BYJU’S US arm files for bankruptcy; investors call for board ouster
Amid mounting troubles for ed-tech major BYJU'S, its US unit has filed for "Chapter 11" bankruptcy proceedings in the US’ Delaware court. BYJU'S US unit Alpha's listed liabilities remain in the range of $1 billion to $10 billion, while its assets are valued between $500 million to $1 billion, the court filing shows. Its creditors are in the range of 100 to 199.
The current development comes after some foreign lenders of BYJU'S last week had filed an insolvency plea against the company before the National Company Law Tribunal's (NCLT) Bengaluru bench. They have collectively extended over 85% of BYJU's entire $1.2 billion Term B loan.
Separately, in the wake of a string of controversies, a group of investors of BYJU'S reportedly want to restructure the board by removing its existing members, including Byju Raveendran, from the company board. In their third notice, the investors have again sought an EGM (extraordinary general meeting). They want to adopt key resolutions on governance, compliance, and mismanagement of funds, among others.
They want to "address persistent issues relating to corporate governance, mismanagement and compliance".

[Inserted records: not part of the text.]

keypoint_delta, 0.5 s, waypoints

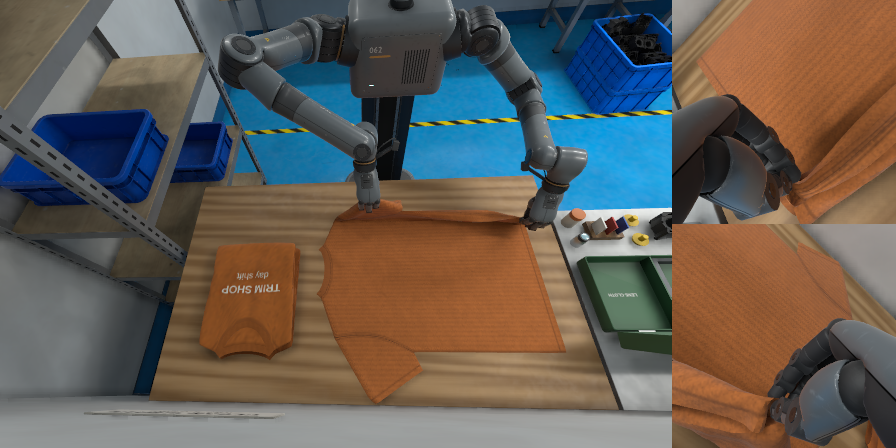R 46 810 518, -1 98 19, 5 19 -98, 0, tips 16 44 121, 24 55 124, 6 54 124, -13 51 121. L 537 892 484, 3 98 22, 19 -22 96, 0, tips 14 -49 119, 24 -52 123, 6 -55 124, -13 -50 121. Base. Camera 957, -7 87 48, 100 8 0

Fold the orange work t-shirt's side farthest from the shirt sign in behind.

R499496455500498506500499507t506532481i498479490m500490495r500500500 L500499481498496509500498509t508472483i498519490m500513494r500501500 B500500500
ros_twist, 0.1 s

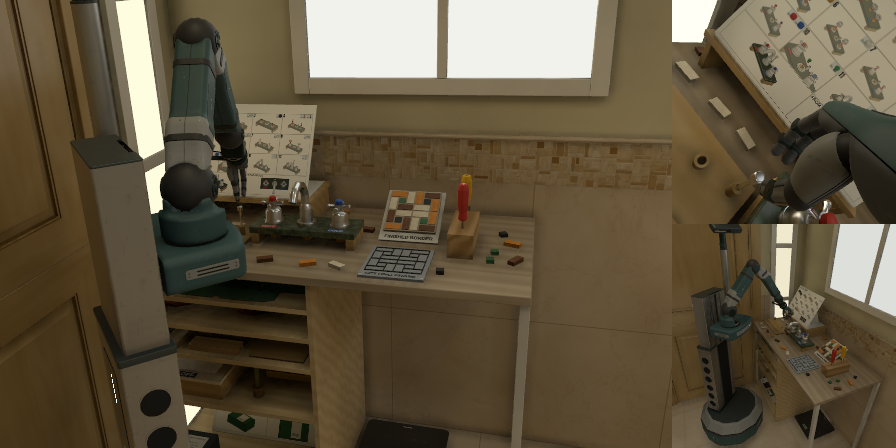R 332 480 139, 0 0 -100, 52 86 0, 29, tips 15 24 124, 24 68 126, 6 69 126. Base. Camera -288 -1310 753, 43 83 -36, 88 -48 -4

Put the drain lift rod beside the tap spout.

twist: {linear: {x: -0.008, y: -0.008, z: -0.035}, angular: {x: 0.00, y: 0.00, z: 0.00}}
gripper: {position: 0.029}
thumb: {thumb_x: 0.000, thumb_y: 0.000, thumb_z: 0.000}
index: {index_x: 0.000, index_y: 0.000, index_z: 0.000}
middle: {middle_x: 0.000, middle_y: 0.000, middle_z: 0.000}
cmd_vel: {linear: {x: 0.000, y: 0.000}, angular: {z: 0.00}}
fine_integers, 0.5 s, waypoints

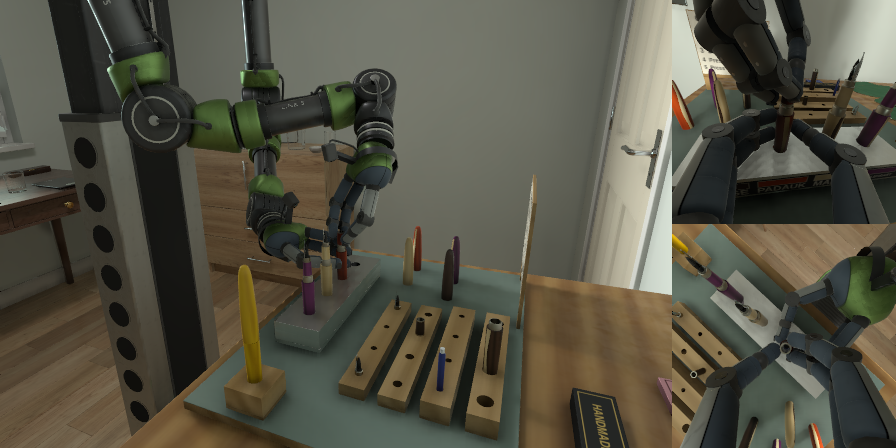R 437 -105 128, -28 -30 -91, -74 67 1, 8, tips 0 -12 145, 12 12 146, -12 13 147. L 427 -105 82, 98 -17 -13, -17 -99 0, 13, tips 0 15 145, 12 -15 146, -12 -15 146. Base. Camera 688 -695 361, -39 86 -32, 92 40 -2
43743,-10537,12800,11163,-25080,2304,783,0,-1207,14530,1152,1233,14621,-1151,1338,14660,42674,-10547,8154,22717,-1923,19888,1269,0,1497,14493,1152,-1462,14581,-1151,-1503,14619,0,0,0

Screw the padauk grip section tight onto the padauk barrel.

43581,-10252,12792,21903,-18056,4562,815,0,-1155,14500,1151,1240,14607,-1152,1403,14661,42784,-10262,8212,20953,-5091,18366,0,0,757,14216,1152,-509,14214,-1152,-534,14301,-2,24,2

BYJU'S parent Think and Learn Private Ltd (TLPL) this week launched a fundraising programme worth $200 million by way of a rights issue, in which existing shareholders can participate. As per the company, the founders of BYJU's, as the largest shareholders, have already invested over $1.1 billion in the company in the last 18 months.
BYJU’S Byju Raveendran said that this rights issue is about those who care the most about “BYJU'S stepping up”. He even assured that BYJU'S was now less than a quarter away from achieving operational profitability.
Over the past two years, the homegrown ed-tech company has been battling problems on all fronts -- from crash crises to mass layoffs to the violations of FEMA (Foreign Exchange Management Act) rules. Recently, BJU's warned about its ability to "continue as a going concern" in the wake of mounting losses and legal issues.
The company recently said accumulating losses and uncertainty over the outcome of the litigation related to the $1.2 billion Term Loan B facility indicate “a material uncertainty”. It “may cast significant doubt on the company’s ability to continue as a going concern," said BYJU’s.
Raveendran-led company, in the latest filing of its audited FY22 financials with the Finance Ministry's Registrar of Companies (RoC), reported a manifold increase in losses worth ₹8,245 crore for the said fiscal year, primarily driven by mounting losses in its two units -- White Hat Jr and OSMO.
The issues of massive losses, cash crunch, firings, FEMA violations, and governance problems have led to a massive fall in BYJU’S valuation. U.S.-based global asset manager BlackRock this month had also cut the value of its stake in India's foremost ed-tech major to $1 billion from $8.4 billion in May 2023. The current drop in the valuation is a staggering 95% for a company that was valued at $22 billion in early 2022.